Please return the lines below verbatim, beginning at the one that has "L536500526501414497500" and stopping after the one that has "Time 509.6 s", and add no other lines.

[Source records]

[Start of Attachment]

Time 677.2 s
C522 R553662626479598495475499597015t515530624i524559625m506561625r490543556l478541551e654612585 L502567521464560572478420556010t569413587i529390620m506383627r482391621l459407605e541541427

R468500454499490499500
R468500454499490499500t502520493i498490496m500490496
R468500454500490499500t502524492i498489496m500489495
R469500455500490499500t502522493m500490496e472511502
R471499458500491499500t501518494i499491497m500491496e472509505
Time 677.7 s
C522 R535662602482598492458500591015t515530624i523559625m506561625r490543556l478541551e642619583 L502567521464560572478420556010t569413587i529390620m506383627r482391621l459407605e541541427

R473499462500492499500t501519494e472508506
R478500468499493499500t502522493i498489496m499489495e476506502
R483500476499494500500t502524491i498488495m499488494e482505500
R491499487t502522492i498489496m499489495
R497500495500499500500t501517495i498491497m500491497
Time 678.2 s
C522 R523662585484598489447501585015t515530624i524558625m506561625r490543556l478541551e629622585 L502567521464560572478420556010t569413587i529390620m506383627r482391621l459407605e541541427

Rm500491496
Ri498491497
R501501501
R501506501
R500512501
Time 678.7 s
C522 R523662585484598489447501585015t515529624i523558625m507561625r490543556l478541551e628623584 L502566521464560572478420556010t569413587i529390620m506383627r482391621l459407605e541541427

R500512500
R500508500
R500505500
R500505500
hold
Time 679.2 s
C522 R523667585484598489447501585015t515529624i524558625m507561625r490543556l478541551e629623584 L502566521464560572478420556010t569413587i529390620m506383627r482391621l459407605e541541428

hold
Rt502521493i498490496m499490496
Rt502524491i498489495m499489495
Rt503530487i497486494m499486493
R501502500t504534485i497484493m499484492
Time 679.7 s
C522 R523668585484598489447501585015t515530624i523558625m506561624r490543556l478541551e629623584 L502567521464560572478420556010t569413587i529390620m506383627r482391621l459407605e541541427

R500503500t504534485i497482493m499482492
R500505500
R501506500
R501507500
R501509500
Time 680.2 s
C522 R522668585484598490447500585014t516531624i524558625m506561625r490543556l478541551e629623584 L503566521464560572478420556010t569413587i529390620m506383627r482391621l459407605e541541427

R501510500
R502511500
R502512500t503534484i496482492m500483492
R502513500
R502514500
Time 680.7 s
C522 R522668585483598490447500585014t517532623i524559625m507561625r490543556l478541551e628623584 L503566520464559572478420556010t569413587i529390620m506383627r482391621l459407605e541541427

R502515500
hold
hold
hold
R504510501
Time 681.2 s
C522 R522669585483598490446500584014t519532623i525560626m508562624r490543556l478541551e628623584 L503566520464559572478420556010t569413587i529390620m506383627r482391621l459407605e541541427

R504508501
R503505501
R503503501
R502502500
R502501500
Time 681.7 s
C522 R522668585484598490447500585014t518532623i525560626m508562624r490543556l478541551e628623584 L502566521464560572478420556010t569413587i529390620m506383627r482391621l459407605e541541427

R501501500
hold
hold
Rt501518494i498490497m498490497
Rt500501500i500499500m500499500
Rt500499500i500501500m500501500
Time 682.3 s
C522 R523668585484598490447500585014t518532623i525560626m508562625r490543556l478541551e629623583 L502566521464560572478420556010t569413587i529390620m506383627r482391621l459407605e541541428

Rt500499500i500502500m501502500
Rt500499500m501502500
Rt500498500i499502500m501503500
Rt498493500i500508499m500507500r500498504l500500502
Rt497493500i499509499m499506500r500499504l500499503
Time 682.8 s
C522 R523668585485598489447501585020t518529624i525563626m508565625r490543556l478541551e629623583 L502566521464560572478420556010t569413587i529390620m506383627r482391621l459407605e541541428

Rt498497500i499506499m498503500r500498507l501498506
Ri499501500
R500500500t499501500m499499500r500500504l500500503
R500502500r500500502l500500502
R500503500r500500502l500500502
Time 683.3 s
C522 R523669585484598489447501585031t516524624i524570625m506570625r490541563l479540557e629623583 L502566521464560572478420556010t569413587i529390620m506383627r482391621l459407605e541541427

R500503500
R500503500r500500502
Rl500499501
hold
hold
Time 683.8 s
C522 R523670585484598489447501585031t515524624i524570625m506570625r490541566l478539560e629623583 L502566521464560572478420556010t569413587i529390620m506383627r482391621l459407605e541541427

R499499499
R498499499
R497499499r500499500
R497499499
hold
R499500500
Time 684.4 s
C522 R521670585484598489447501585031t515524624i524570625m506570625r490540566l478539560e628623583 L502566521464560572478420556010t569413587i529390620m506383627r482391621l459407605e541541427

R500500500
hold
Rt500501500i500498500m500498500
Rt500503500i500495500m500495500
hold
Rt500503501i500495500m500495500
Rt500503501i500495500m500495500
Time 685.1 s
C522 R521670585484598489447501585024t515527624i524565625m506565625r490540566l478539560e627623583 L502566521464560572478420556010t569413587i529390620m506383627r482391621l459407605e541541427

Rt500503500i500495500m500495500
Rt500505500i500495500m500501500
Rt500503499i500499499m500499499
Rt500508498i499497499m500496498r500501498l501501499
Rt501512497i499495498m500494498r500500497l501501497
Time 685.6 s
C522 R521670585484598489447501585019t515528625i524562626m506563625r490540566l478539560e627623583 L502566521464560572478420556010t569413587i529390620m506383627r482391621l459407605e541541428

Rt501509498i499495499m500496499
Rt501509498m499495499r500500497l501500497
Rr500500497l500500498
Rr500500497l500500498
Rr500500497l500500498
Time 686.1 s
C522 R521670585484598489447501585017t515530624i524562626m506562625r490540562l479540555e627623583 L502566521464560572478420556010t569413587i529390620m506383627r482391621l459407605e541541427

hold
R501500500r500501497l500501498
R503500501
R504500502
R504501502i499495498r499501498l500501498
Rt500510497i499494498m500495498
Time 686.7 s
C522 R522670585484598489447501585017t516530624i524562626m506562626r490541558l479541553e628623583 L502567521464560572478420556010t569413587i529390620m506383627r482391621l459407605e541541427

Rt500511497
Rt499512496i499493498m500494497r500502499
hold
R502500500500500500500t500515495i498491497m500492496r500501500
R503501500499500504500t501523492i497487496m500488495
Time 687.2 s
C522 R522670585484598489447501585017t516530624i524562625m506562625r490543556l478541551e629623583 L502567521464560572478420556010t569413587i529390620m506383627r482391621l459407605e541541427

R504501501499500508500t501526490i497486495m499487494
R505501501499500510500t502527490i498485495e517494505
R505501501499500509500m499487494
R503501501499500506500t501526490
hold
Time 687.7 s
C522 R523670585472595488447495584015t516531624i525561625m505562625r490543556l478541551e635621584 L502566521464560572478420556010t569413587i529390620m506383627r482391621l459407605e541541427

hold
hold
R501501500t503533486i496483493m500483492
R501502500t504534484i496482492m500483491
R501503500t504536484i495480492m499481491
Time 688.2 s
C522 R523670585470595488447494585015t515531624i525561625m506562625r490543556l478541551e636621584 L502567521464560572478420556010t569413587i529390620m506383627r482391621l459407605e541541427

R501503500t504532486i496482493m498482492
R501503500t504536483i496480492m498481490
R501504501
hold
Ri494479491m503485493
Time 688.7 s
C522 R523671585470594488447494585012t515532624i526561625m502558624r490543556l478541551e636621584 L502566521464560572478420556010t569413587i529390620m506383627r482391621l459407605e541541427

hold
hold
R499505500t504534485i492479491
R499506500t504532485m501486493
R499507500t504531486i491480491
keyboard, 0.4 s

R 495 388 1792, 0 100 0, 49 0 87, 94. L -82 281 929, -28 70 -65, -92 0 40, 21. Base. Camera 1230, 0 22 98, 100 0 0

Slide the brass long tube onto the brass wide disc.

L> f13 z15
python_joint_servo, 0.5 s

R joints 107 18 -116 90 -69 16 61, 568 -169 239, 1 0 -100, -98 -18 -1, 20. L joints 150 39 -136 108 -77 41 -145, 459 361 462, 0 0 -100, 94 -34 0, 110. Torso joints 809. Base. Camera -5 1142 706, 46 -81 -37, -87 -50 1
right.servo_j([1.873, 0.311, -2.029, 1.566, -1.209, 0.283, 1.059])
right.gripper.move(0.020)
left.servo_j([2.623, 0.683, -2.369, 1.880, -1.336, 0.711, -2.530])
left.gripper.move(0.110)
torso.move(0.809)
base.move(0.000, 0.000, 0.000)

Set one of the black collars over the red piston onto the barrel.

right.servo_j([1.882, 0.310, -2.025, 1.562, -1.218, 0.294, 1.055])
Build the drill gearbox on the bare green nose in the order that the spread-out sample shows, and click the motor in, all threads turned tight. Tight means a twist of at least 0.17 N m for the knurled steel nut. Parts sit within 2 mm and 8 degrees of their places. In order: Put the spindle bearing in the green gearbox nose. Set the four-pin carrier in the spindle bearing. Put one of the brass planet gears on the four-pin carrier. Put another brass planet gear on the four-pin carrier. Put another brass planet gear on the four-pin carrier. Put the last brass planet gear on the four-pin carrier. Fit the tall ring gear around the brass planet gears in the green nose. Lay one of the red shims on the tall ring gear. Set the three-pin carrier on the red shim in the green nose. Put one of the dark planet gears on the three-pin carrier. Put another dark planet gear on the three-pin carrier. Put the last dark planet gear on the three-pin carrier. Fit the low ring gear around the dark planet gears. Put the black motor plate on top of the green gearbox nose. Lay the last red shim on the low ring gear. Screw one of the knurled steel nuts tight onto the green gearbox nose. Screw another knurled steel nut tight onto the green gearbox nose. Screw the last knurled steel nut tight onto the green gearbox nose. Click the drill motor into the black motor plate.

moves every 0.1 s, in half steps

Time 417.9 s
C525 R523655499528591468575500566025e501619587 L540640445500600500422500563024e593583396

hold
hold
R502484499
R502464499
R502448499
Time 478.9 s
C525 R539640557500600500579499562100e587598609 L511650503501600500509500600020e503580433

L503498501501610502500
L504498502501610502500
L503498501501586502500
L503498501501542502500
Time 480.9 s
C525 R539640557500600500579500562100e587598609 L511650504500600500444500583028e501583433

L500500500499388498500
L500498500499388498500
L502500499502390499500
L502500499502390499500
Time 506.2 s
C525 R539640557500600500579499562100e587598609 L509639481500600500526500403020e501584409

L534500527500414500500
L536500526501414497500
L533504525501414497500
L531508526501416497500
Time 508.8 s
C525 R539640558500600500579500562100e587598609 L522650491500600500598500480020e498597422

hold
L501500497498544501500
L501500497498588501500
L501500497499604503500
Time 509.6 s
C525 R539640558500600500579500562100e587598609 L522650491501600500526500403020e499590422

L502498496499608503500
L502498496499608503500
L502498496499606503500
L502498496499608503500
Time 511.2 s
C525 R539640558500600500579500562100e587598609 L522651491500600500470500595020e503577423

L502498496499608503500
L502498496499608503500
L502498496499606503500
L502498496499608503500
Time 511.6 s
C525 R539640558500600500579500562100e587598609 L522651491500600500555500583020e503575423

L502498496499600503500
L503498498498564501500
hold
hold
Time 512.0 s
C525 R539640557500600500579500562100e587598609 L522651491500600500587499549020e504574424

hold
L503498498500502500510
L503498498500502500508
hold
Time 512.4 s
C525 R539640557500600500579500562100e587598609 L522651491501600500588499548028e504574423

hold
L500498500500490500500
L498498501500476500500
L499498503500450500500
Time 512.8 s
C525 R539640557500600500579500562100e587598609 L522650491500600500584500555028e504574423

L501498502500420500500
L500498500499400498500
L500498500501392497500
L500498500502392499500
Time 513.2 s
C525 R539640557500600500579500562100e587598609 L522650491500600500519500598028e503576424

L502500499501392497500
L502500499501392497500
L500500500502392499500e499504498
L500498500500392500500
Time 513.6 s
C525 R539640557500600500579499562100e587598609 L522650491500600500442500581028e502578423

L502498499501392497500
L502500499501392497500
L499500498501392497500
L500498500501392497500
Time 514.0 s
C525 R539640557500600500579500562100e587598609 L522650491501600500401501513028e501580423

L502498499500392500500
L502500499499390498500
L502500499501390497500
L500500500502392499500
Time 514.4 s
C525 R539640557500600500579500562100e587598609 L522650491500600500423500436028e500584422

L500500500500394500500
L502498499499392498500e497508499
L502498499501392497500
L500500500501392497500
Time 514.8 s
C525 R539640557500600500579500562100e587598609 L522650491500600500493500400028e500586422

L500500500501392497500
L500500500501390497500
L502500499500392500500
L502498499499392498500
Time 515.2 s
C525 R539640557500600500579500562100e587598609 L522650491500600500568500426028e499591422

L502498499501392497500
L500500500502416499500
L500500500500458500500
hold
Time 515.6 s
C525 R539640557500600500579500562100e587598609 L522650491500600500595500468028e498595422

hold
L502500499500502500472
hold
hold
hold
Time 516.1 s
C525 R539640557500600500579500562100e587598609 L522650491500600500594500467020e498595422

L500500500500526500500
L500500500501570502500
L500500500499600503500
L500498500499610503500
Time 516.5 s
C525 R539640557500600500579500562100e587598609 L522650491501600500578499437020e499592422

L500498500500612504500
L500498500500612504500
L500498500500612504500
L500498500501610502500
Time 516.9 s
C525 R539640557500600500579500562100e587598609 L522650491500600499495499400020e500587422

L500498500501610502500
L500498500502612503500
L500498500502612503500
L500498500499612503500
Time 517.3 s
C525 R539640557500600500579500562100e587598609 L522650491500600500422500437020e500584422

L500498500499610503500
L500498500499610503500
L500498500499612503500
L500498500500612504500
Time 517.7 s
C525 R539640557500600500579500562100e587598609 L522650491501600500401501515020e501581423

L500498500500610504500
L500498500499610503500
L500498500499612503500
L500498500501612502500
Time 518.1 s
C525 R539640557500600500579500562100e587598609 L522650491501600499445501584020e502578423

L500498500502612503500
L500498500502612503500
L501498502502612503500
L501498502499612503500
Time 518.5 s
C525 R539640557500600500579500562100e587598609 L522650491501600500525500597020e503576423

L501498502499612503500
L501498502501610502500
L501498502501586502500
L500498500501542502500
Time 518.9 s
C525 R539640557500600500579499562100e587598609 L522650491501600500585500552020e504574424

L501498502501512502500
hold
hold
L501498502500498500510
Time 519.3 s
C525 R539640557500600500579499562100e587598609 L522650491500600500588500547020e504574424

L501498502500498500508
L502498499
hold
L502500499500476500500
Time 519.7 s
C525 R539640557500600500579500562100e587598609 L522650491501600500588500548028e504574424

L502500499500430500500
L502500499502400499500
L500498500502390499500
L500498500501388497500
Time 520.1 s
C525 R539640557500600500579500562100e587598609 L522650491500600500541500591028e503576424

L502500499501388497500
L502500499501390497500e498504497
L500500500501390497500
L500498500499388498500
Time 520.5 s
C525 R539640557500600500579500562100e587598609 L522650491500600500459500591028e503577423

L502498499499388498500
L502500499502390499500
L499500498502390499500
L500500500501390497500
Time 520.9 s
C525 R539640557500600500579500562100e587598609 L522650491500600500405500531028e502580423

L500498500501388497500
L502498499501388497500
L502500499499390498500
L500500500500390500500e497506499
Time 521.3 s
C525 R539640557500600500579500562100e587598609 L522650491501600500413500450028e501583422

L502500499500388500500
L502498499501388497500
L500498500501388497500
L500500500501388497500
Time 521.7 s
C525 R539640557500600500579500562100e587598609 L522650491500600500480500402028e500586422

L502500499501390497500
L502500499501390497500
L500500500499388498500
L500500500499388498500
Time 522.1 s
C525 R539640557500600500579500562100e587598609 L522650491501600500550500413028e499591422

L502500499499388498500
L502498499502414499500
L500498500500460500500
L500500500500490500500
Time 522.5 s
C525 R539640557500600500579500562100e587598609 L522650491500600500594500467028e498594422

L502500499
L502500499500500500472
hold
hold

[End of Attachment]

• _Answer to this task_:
L536500526501414497500
L533504525501414497500
L531508526501416497500
Time 508.8 s
C525 R539640558500600500579500562100e587598609 L522650491500600500598500480020e498597422

hold
L501500497498544501500
L501500497498588501500
L501500497499604503500
Time 509.6 s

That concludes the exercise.